I feel warm hands on my shoulder blades, hands that belong to a dear friend; my hands connect to the back of a stranger, yet through our shared inhalations I feel as if I have known them for years. My breath softens, deepens, and the hands on my scapula become ancestral. A reminder that we stand on our ancestor’s shoulders.

Breathe In. Breathe Out.

    Moving, singing, preaching, and breathing, Jones explains that breath is a source of revival, woven into a larger system that we as humans can only begin to understand “when we become aware that the earth isn’t here to serve us. When we ourselves recognize our bodies as whole environments, ecosystems, and worlds within worlds.” Jones claims that this concept is key to understanding the current state of Blackness in the US. For Black bodies are encouraged—often forced—to distance themselves from bodily experience, and in the process of disengaging, are separated from breath. “I can’t breathe” then becomes an ethical cry, and here Jones refers to Eric Garner and numerous Black individuals who are victims of police brutality. Where were the nation’s morals when Garner cried “I can’t breathe” eleven times? When we witnessed breath physically leave his body. How was your breathing on July 17th, 2014?

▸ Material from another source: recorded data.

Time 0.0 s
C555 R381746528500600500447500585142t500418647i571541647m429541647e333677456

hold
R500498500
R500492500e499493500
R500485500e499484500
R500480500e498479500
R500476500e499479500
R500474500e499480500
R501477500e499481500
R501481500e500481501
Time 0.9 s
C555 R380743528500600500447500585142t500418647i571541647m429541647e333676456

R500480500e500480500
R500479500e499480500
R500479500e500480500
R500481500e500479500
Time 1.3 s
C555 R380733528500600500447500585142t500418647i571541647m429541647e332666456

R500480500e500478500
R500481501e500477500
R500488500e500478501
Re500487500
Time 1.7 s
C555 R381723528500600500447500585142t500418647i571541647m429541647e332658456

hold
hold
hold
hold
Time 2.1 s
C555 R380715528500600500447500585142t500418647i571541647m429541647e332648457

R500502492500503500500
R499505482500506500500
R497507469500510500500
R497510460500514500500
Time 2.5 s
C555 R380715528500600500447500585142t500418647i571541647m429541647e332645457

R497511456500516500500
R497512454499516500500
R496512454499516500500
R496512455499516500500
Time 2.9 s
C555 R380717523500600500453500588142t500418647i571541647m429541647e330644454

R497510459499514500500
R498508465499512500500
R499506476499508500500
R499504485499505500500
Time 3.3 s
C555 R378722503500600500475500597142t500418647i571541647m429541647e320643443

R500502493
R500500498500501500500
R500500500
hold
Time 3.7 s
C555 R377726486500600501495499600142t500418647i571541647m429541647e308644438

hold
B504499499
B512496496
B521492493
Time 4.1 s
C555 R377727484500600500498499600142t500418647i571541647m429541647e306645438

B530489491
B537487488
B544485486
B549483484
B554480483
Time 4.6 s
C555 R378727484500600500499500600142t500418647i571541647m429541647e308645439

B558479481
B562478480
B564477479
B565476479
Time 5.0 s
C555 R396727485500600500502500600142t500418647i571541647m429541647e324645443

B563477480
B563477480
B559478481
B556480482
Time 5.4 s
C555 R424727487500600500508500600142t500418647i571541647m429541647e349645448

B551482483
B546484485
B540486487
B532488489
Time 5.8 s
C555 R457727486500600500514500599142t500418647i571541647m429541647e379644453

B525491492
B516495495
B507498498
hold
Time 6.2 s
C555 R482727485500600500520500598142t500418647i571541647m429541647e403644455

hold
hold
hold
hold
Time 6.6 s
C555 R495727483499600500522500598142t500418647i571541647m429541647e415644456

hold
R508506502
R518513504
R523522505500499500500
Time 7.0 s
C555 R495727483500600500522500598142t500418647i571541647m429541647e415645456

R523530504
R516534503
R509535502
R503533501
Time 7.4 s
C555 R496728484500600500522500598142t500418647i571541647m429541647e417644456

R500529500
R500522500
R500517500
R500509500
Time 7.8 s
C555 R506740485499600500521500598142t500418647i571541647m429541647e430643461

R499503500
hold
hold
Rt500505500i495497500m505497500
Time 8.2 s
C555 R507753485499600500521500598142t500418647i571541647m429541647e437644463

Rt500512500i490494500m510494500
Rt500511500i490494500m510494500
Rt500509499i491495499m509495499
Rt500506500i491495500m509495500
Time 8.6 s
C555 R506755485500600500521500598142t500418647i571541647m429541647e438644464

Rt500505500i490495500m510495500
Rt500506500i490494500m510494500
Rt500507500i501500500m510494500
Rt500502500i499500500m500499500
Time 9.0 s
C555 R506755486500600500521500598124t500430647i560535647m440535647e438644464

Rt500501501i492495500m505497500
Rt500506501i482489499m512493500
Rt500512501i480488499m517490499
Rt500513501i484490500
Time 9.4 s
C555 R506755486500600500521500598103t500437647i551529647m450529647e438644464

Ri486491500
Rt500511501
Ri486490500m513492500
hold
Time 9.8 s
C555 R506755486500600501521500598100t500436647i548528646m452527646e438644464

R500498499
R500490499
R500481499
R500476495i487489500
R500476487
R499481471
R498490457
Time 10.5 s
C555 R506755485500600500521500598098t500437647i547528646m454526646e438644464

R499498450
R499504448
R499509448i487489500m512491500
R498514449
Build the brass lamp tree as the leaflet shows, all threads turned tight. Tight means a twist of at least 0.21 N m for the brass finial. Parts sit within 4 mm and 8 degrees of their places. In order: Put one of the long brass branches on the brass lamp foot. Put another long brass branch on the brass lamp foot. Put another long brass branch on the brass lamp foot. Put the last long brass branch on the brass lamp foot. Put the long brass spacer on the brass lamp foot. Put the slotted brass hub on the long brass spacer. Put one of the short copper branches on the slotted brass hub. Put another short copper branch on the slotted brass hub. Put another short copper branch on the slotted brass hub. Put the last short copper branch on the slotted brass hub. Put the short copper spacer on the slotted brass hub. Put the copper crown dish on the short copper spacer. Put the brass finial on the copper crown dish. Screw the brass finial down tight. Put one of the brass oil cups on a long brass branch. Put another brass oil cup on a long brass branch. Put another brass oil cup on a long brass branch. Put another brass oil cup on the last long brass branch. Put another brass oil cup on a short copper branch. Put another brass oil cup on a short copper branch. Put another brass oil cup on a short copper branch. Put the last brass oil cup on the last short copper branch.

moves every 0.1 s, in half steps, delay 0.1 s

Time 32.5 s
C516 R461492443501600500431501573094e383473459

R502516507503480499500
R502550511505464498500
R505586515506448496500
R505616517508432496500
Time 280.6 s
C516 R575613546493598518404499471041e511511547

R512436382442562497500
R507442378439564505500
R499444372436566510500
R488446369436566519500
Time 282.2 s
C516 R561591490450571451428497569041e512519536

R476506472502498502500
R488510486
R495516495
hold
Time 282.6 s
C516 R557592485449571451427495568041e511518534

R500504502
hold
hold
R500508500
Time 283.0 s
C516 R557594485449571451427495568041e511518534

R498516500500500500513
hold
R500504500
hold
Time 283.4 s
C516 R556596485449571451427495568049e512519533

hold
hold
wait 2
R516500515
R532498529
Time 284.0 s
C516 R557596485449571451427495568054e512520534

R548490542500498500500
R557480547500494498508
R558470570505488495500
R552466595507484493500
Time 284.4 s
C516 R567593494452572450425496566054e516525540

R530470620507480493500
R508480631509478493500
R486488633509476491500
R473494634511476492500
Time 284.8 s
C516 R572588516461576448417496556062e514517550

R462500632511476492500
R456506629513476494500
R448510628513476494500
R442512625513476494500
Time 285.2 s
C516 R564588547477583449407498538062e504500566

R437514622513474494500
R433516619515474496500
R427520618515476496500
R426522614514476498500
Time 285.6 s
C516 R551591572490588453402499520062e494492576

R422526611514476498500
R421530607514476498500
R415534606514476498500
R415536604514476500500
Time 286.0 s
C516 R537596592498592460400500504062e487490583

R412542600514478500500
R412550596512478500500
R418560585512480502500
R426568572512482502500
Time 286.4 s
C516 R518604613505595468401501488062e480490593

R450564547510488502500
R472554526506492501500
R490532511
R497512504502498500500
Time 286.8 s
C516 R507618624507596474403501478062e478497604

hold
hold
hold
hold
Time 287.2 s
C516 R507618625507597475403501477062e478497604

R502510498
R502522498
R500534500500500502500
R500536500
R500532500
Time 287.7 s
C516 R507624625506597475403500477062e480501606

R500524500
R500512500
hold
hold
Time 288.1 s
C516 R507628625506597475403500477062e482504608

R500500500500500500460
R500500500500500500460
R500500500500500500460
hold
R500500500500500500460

Jones, standing behind the podium, echoes Garner’s words, and I can feel the air being sucked from the room:

“I can’t breathe.

I can’t breathe.

I can’t breathe.

I can’t breathe.

I can’t breathe.

I can’t breathe.

I can’t breathe.

I can’t breathe.

I can’t breathe.

I can’t breathe.

I can’t breathe.”

Breathe in. Breathe out.

In reference to her friend and mentor, Nia Love, Jones reminds the audience that our bodies are our primary altars, and that in systemic structures rooted in oppression, we as humans—specifically Black individuals—need to be vigilant in how we tend and care for living, sacred spaces. Jones asks us to ponder, “How do I keep finding ways to keep my body alive?” and here reminds us that she “can’t tell [us] how to breathe, but when we separate ourselves from each other, it is a distancing from Asé—from life force—and this is where breath dies.”

“What are your bodies’ sacred revivals?”

We must begin to think of ourselves as whole ecosystems, oceans that carve through space like breath does the body. We need to sit in breath. Note when our breath is uneasy. How do we navigate and activate breath in our bodies? It is not a linear process, nor a linear breath.

Breathe in commitment to life. Breathe out: all the things weighing you down.

Jones believes that committing to breath is committing to solidarity, and actively seeks out other people, places, ecosystems, in which space is made for breath in Black bodies. She charges us to think of our bodies as “sacred groves,” ancestral plains that thrive from collective breath.

Breathe in. Breathe out.

    As I leave the presentation, I am aware of how breath feels in my Black body. Sturdy. Growing. Tired. Full. My ancestral plain is dancing, abuzz with new thoughts to ponder, and I laugh and keke with a colleague, breath escaping from my body by choice. In this moment, I can breathe, and I fill my body with air, strong winds coursing through me, guiding me home, deeper into my body. Rooted. Grounded. Revived.

Breath as survival.

Diasporic Movement Practices: Activism, Integrity, Revivals: Breath,   Dr. Lela Aisha Jones,  Temple University's Department of Dance, Dance Studies Colloquium Series, October 8.